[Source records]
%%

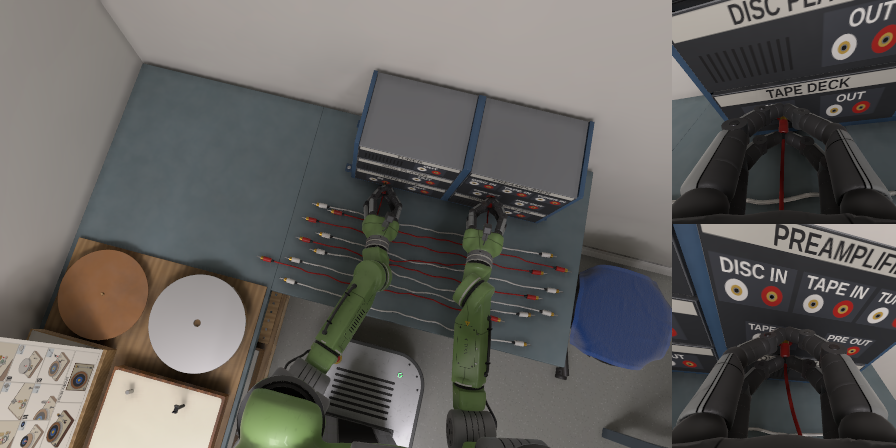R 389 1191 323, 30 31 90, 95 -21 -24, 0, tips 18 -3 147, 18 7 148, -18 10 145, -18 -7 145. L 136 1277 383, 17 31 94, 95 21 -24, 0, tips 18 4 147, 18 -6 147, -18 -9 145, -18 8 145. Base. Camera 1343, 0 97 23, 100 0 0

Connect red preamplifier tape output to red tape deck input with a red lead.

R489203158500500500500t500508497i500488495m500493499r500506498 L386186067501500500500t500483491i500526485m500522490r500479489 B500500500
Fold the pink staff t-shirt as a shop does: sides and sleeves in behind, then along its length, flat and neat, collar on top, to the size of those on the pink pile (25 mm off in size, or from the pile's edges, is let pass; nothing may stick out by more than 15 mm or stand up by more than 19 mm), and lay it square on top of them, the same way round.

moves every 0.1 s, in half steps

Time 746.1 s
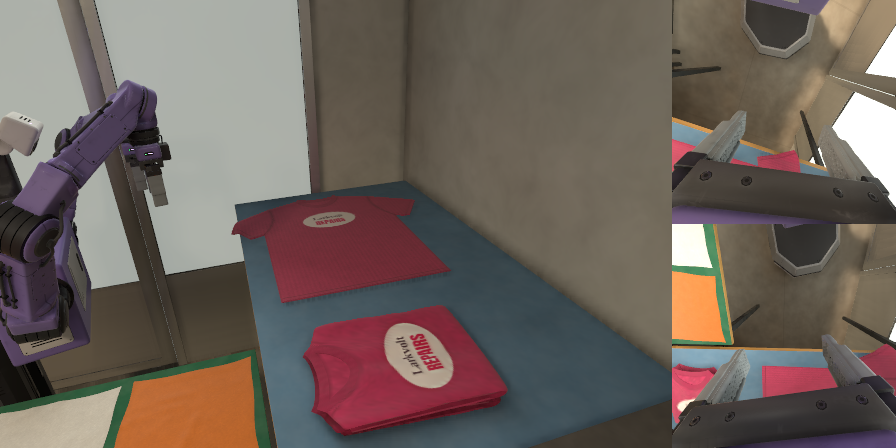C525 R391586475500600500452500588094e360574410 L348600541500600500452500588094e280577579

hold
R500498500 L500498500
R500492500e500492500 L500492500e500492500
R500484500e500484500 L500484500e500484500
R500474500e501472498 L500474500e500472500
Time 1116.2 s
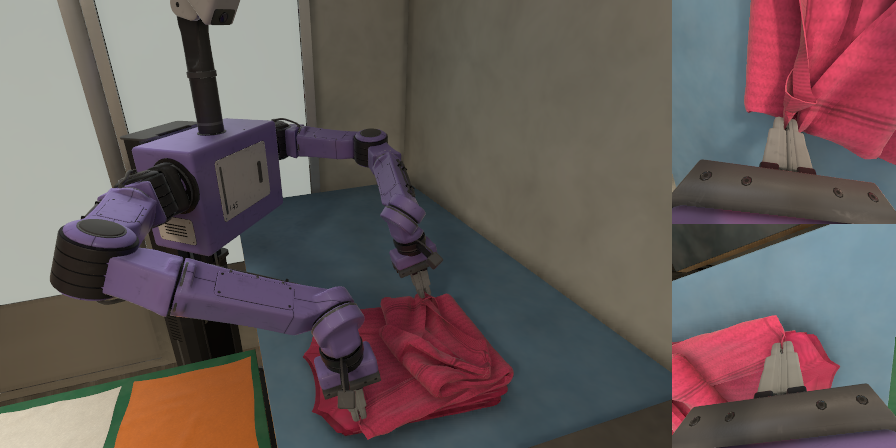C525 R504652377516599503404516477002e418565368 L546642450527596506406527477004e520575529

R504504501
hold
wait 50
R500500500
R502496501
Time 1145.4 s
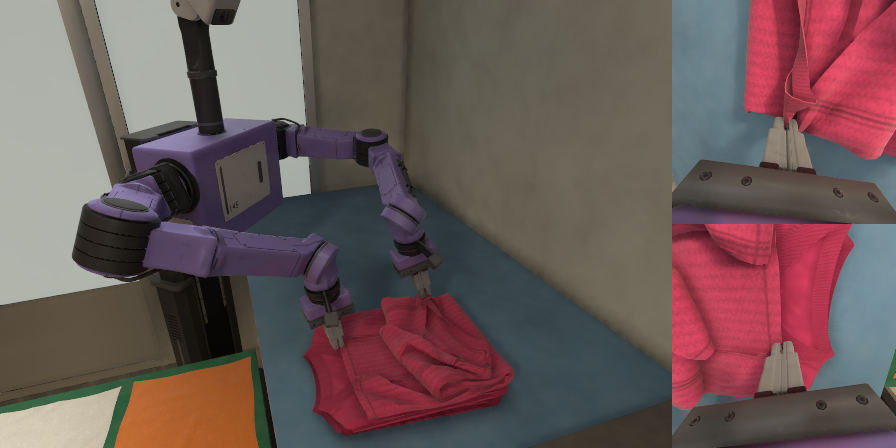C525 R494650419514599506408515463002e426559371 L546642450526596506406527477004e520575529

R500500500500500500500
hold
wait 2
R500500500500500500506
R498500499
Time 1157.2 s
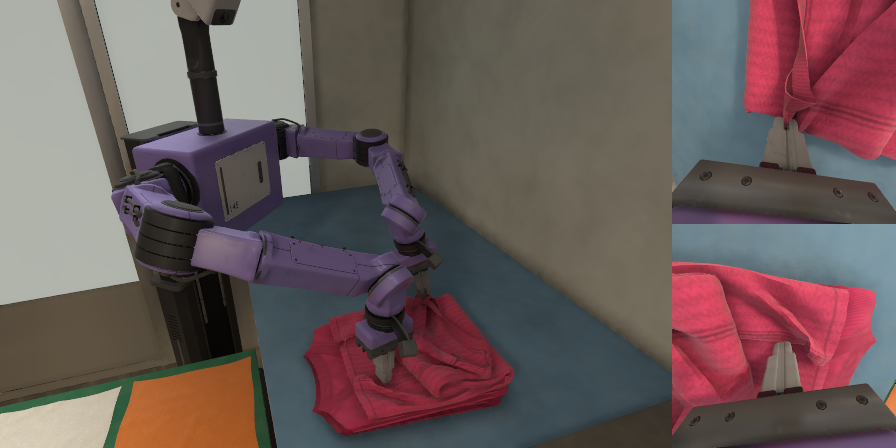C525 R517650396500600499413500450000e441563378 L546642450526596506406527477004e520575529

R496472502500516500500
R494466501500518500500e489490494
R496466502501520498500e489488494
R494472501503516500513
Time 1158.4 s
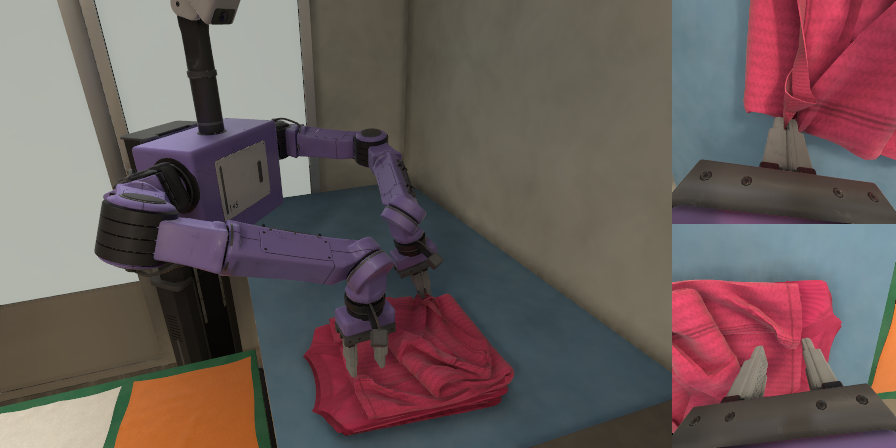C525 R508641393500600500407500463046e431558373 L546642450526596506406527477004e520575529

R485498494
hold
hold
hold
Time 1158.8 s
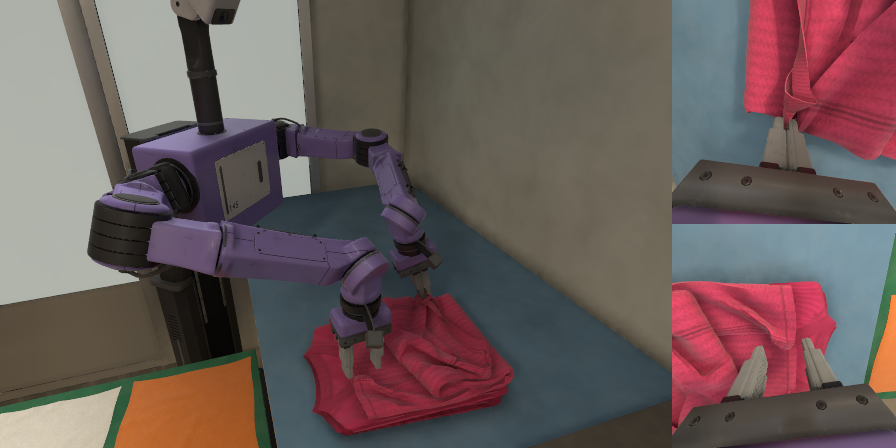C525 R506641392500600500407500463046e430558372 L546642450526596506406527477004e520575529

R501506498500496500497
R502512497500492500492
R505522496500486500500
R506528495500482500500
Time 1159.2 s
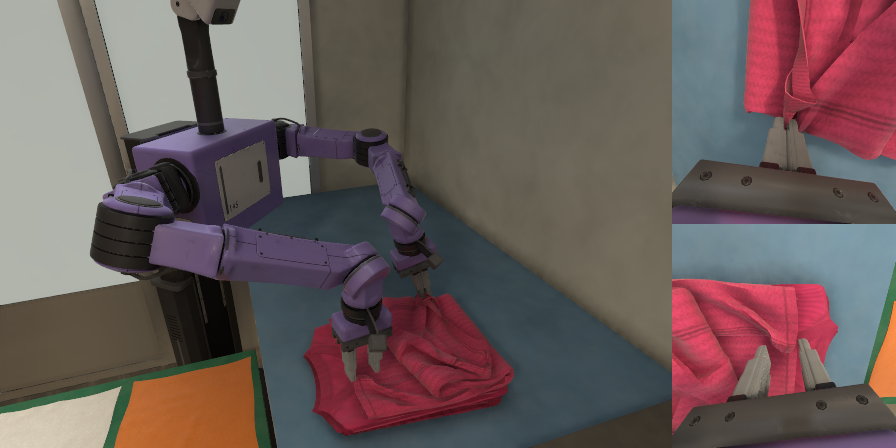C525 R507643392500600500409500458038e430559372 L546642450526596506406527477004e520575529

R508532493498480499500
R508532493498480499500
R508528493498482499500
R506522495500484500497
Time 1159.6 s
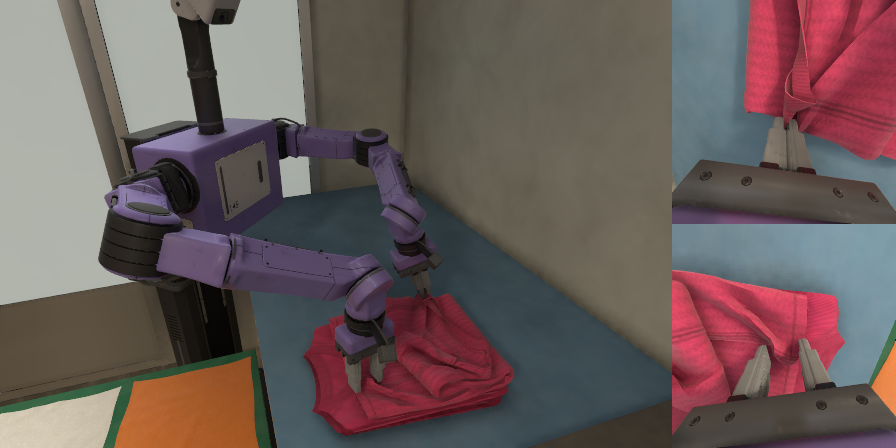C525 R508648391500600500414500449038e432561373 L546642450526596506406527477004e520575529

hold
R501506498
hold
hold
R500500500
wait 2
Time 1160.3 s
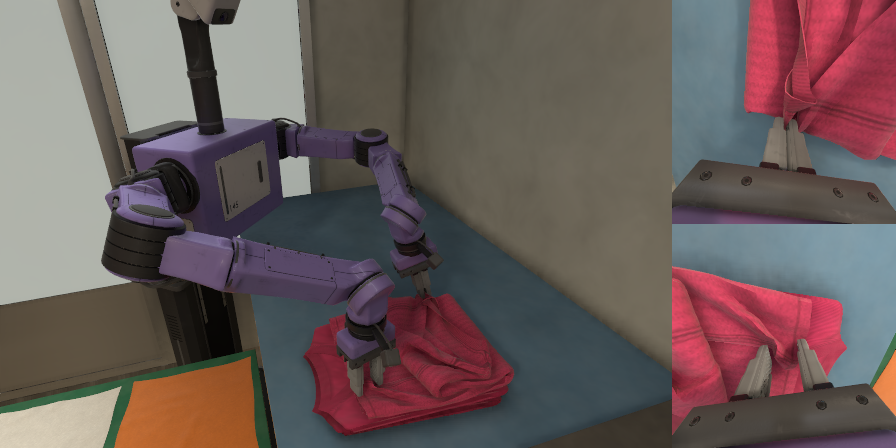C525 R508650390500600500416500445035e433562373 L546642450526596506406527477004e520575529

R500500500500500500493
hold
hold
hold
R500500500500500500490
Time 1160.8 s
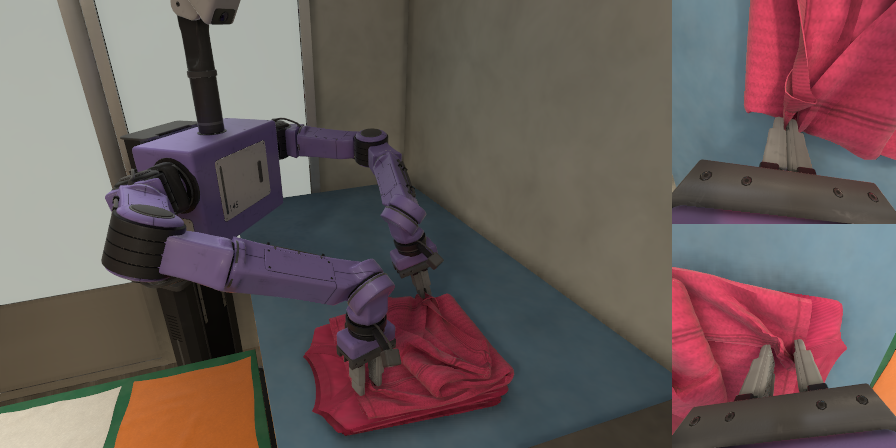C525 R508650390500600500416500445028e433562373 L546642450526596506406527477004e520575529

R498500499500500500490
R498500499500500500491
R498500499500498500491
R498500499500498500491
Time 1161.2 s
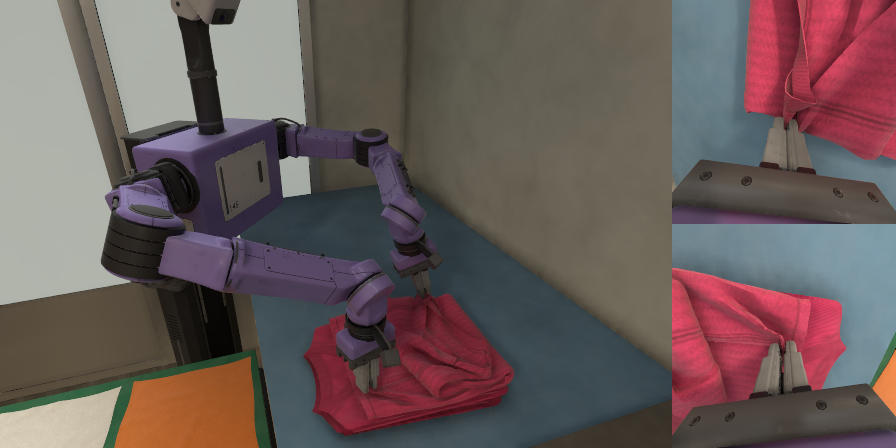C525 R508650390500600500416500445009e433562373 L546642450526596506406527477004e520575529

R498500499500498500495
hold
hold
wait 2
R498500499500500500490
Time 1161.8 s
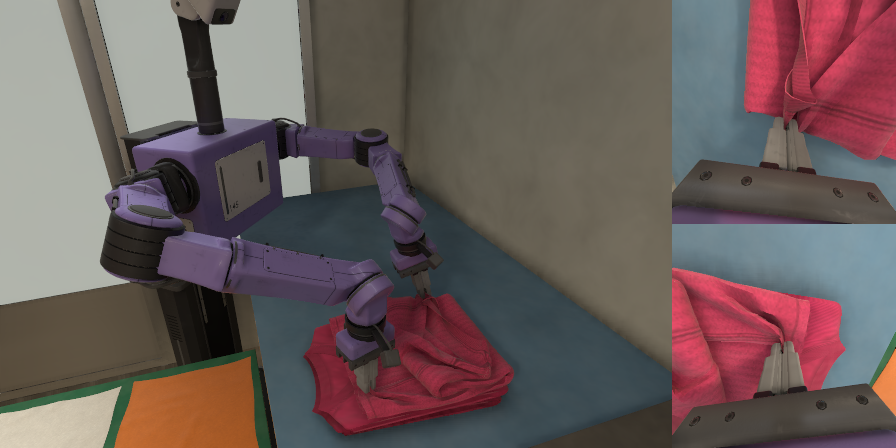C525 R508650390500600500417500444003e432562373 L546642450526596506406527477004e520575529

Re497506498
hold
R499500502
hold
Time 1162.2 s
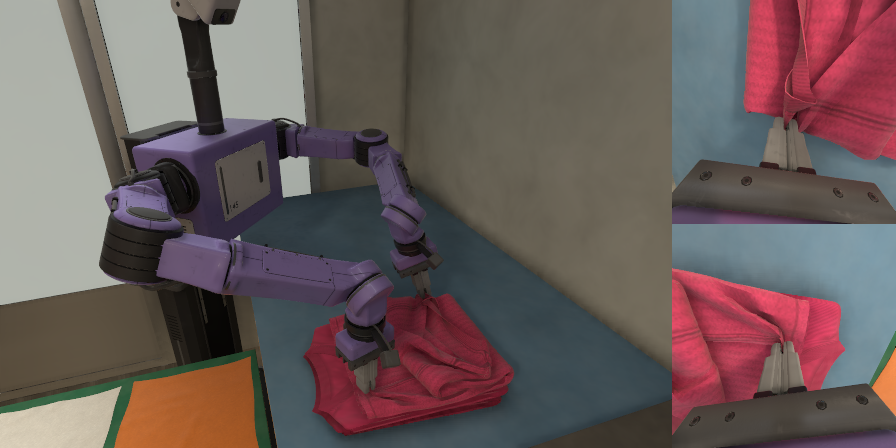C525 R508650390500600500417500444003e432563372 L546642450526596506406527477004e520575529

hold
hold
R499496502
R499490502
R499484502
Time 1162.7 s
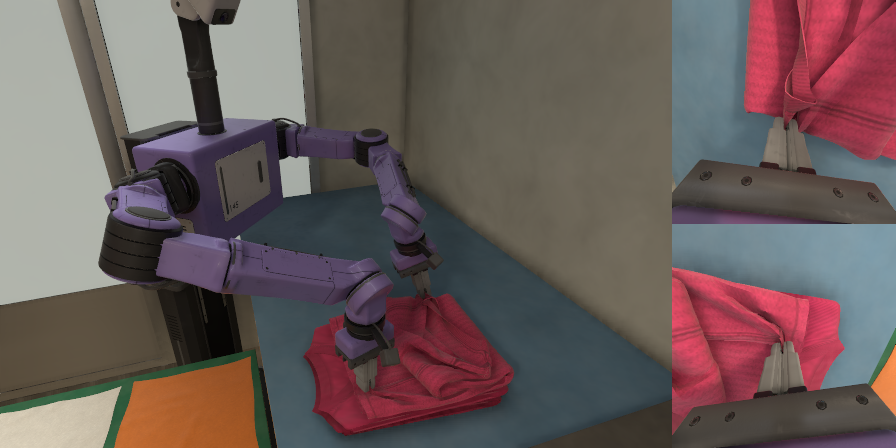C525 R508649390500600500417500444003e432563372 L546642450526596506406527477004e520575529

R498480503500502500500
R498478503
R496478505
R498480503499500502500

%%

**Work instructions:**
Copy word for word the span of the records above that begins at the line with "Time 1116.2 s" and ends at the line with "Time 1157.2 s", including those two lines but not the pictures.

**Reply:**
Time 1116.2 s
C525 R504652377516599503404516477002e418565368 L546642450527596506406527477004e520575529

R504504501
hold
wait 50
R500500500
R502496501
Time 1145.4 s
C525 R494650419514599506408515463002e426559371 L546642450526596506406527477004e520575529

R500500500500500500500
hold
wait 2
R500500500500500500506
R498500499
Time 1157.2 s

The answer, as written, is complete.